For pregnancies that ended in fetal loss (either procedure-related miscarriage or pregnancy termination of an affected fetus) we used a maternal utility of 0.92, which is a standard gamble utility estimate, thus applied to remaining life years. For women who have an affected child with severe disease, we used an estimate of 0.78. This estimate comes from work that used a Likert scale to specifically estimate the impact of type I SMA on parental QALY. We applied this QALY estimate for 2 years only (average life expectancy for a child with severe disease). Beyond the 2 years, we used the reduced maternal QALY of 0.92 associated with fetal loss. For mild disease, there was no available parental QALY estimate. We therefore used the standard gamble estimate for Down syndrome (0.81) as a proxy.
Analysis
We calculated total costs and QALYs to determine the incremental cost-effectiveness of offering prenatal screening for SMA. In addition, we calculated clinical outcomes, including total number of cases of SMA, pregnancy terminations, and procedure-related miscarriages. We considered cost per QALY as well as cost per case of SMA averted.

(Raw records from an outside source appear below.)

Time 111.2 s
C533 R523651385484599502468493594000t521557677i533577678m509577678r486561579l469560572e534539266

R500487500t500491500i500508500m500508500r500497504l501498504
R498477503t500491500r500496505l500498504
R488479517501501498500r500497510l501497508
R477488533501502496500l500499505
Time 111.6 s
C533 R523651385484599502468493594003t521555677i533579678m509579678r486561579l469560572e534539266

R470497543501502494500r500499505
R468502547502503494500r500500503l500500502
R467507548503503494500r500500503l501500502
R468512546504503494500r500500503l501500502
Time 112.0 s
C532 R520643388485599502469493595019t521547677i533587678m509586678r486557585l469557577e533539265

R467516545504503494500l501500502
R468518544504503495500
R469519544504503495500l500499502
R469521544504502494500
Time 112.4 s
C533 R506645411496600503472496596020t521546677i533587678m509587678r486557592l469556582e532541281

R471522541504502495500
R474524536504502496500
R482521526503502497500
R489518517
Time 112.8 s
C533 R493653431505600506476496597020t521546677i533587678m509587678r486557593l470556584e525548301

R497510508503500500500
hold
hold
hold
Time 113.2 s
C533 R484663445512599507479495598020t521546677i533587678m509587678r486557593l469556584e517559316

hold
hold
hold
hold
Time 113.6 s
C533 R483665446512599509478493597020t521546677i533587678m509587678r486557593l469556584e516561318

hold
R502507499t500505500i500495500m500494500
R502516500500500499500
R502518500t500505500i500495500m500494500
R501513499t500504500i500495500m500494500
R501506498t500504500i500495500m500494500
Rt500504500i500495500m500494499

We performed sensitivity analyses to evaluate the robustness of our conclusions. For univariate analysis, we used ranges available either from literature or estimated through best clinical estimate ( Table 1 ). For those costs and probabilities that appeared to have greatest effect on model outcomes, we performed threshold analysis to determine the range over which the outcome was still cost-effective. Additionally, we conducted a Monte Carlo simulation to test the robustness of our model to simultaneous multivariable changes in probability, cost, and utility inputs. For this simulation, costs were assumed to have a gamma distribution with SD of 50%. This is similar to a normal distribution but with a left skew, which is appropriate for medical costs given that there are often outliers in the upper cost ranges. For probability estimates we used beta distributions with SD of 20%. Beta distributions are the multivariate equivalent of binomial distributions. We ran the Monte Carlo simulation with 100,000 trials.